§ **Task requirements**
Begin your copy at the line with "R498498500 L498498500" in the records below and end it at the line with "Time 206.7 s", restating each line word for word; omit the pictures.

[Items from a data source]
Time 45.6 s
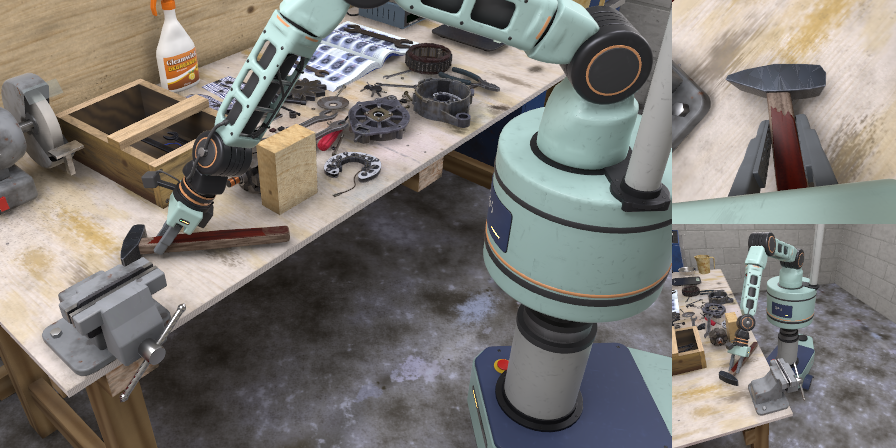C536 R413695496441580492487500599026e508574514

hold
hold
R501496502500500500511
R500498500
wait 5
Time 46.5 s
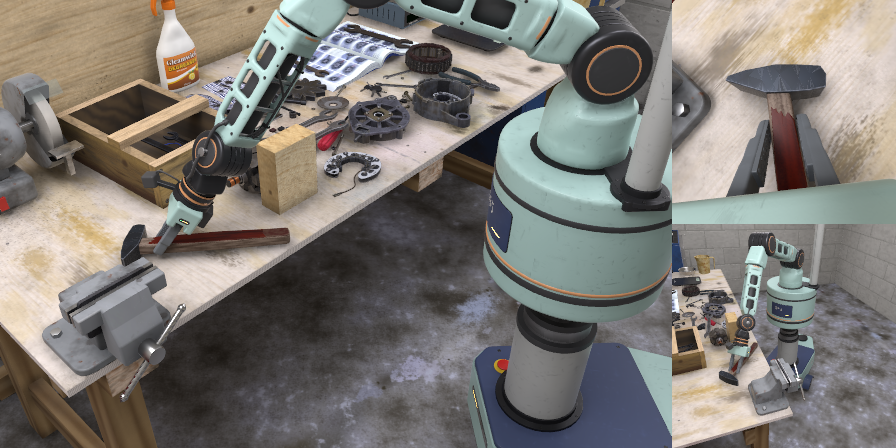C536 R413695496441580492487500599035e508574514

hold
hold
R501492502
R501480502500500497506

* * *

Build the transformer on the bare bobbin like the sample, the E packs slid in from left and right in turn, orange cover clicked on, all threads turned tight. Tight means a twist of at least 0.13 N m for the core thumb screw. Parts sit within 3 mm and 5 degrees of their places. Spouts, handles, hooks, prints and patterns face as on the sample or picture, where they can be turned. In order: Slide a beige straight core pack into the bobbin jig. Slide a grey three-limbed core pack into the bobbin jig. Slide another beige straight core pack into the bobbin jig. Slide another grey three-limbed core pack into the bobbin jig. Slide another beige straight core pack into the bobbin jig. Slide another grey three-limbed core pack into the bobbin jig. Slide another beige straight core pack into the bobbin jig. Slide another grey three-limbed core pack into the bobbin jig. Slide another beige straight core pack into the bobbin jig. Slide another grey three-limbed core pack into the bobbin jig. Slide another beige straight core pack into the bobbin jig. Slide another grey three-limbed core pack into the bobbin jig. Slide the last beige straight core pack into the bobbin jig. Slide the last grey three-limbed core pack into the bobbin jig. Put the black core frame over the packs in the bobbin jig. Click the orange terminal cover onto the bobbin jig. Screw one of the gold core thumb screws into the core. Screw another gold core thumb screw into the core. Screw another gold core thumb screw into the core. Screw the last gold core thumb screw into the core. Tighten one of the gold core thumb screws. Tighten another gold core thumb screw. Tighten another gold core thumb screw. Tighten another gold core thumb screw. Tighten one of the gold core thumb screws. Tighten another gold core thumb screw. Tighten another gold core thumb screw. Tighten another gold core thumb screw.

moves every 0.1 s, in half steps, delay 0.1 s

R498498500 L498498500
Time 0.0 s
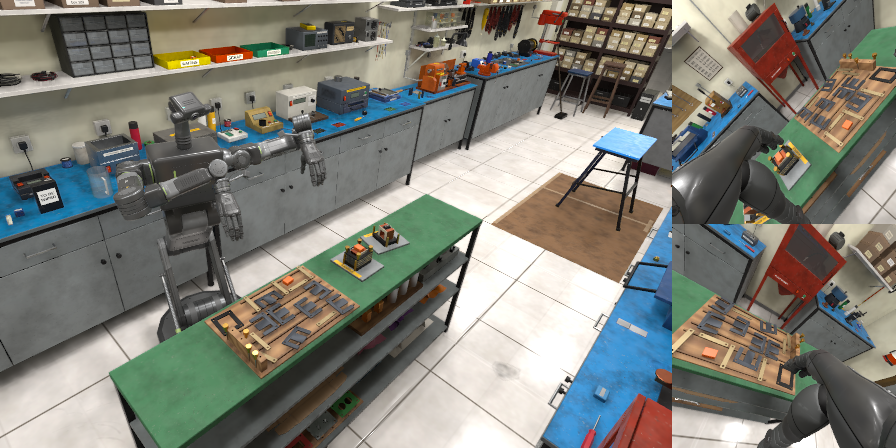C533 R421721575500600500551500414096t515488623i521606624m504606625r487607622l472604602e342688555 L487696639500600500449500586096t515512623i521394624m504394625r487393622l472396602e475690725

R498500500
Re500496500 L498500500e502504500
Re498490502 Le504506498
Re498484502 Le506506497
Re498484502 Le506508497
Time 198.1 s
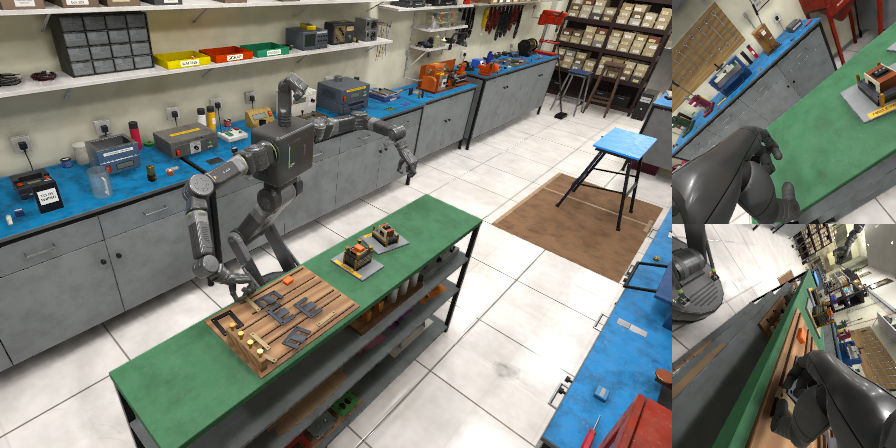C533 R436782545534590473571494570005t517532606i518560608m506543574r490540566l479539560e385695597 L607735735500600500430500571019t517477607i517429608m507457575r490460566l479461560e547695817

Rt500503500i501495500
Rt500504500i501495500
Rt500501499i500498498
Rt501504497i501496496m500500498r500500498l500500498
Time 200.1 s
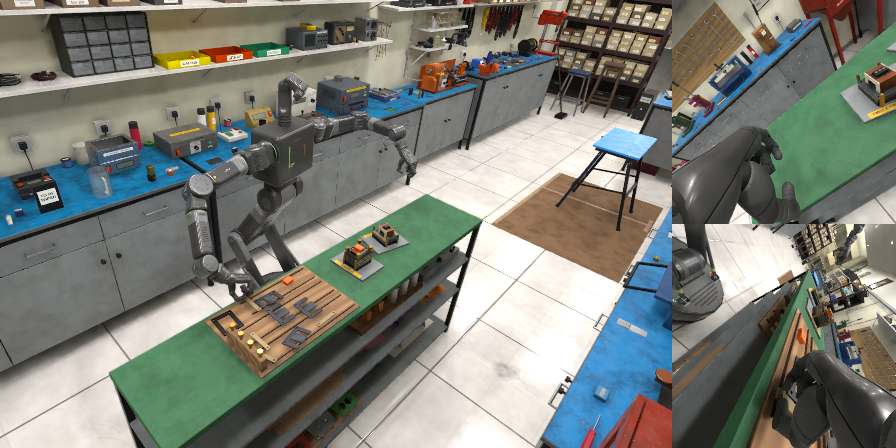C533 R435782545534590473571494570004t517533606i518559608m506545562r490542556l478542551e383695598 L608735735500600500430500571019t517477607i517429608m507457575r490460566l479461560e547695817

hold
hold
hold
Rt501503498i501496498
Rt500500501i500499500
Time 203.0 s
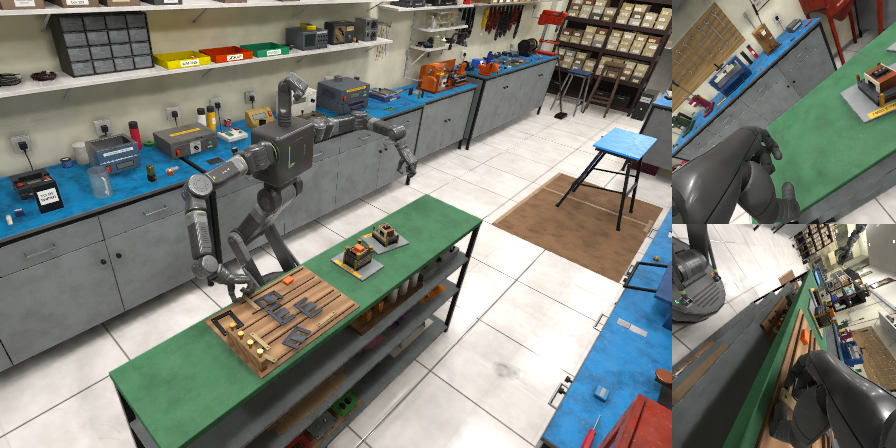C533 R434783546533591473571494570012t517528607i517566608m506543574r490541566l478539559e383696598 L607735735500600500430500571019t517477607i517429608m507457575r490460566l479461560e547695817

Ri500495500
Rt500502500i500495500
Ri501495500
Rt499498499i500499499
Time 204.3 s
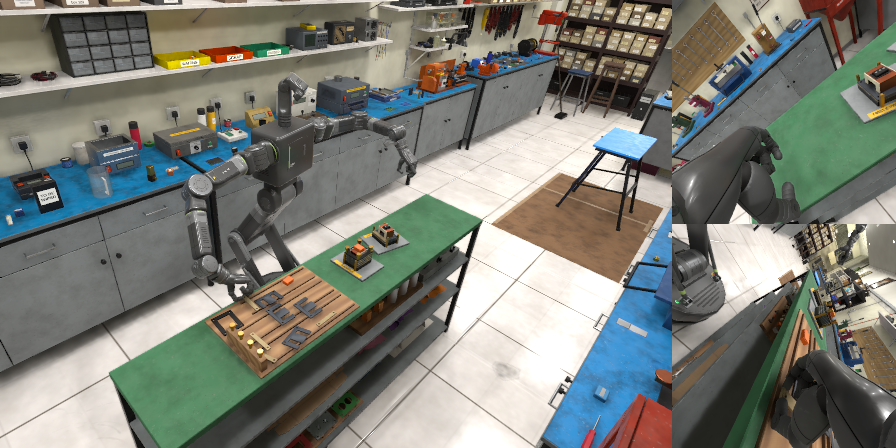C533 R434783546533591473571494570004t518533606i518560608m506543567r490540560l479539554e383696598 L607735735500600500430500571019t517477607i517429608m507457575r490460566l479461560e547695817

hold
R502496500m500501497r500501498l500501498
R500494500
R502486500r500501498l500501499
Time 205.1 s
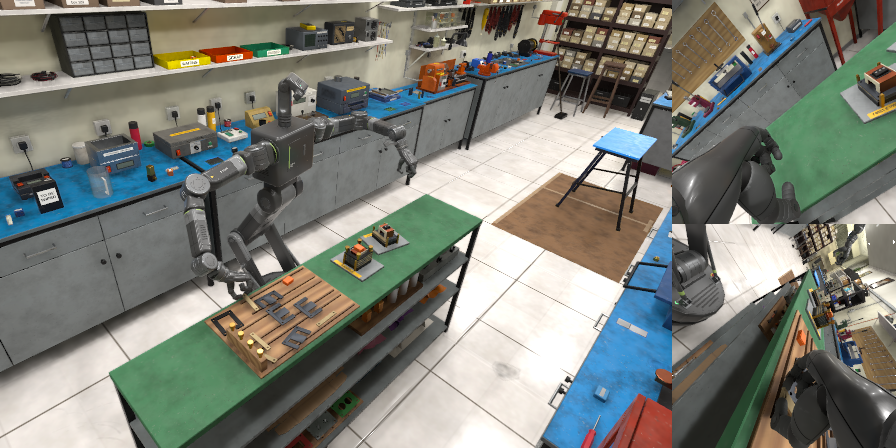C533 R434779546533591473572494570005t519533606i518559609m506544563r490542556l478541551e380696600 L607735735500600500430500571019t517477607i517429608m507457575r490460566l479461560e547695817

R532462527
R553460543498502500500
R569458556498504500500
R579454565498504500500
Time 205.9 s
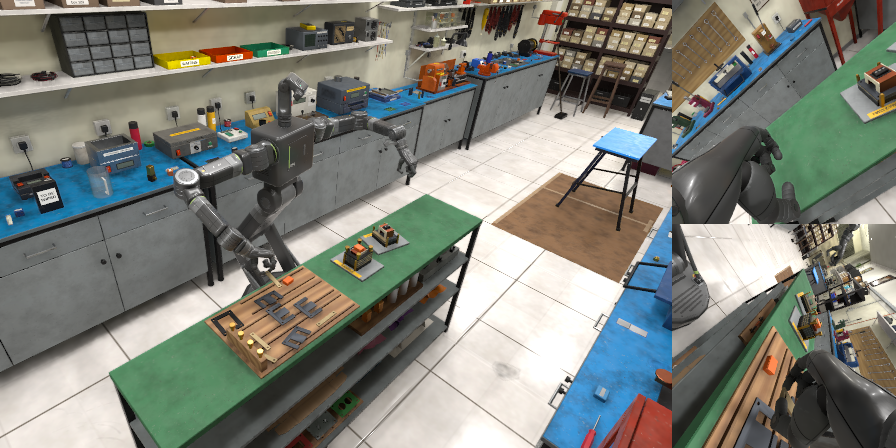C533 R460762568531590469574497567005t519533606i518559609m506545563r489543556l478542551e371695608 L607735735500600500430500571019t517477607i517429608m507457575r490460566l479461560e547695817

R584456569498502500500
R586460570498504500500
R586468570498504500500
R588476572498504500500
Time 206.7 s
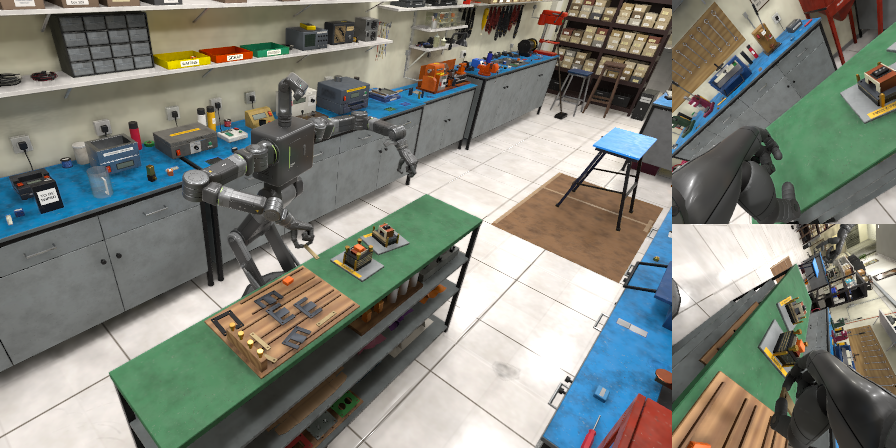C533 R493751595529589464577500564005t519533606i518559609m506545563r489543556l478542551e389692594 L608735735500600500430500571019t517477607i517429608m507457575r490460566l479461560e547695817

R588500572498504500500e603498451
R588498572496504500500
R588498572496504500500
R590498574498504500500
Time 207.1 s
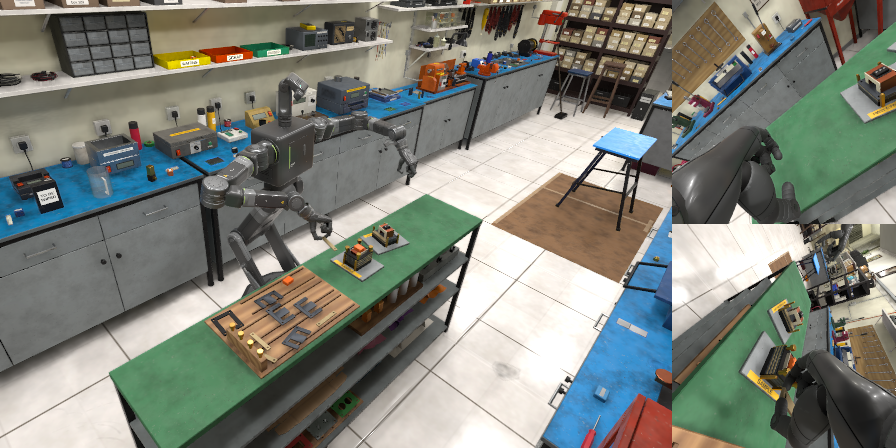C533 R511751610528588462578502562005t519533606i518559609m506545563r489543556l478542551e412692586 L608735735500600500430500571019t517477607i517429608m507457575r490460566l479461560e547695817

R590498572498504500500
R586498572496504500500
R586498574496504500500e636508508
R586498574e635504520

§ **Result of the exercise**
R498498500 L498498500
Time 0.0 s
C533 R421721575500600500551500414096t515488623i521606624m504606625r487607622l472604602e342688555 L487696639500600500449500586096t515512623i521394624m504394625r487393622l472396602e475690725

R498500500
Re500496500 L498500500e502504500
Re498490502 Le504506498
Re498484502 Le506506497
Re498484502 Le506508497
Time 198.1 s
C533 R436782545534590473571494570005t517532606i518560608m506543574r490540566l479539560e385695597 L607735735500600500430500571019t517477607i517429608m507457575r490460566l479461560e547695817

Rt500503500i501495500
Rt500504500i501495500
Rt500501499i500498498
Rt501504497i501496496m500500498r500500498l500500498
Time 200.1 s
C533 R435782545534590473571494570004t517533606i518559608m506545562r490542556l478542551e383695598 L608735735500600500430500571019t517477607i517429608m507457575r490460566l479461560e547695817

hold
hold
hold
Rt501503498i501496498
Rt500500501i500499500
Time 203.0 s
C533 R434783546533591473571494570012t517528607i517566608m506543574r490541566l478539559e383696598 L607735735500600500430500571019t517477607i517429608m507457575r490460566l479461560e547695817

Ri500495500
Rt500502500i500495500
Ri501495500
Rt499498499i500499499
Time 204.3 s
C533 R434783546533591473571494570004t518533606i518560608m506543567r490540560l479539554e383696598 L607735735500600500430500571019t517477607i517429608m507457575r490460566l479461560e547695817

hold
R502496500m500501497r500501498l500501498
R500494500
R502486500r500501498l500501499
Time 205.1 s
C533 R434779546533591473572494570005t519533606i518559609m506544563r490542556l478541551e380696600 L607735735500600500430500571019t517477607i517429608m507457575r490460566l479461560e547695817

R532462527
R553460543498502500500
R569458556498504500500
R579454565498504500500
Time 205.9 s
C533 R460762568531590469574497567005t519533606i518559609m506545563r489543556l478542551e371695608 L607735735500600500430500571019t517477607i517429608m507457575r490460566l479461560e547695817

R584456569498502500500
R586460570498504500500
R586468570498504500500
R588476572498504500500
Time 206.7 s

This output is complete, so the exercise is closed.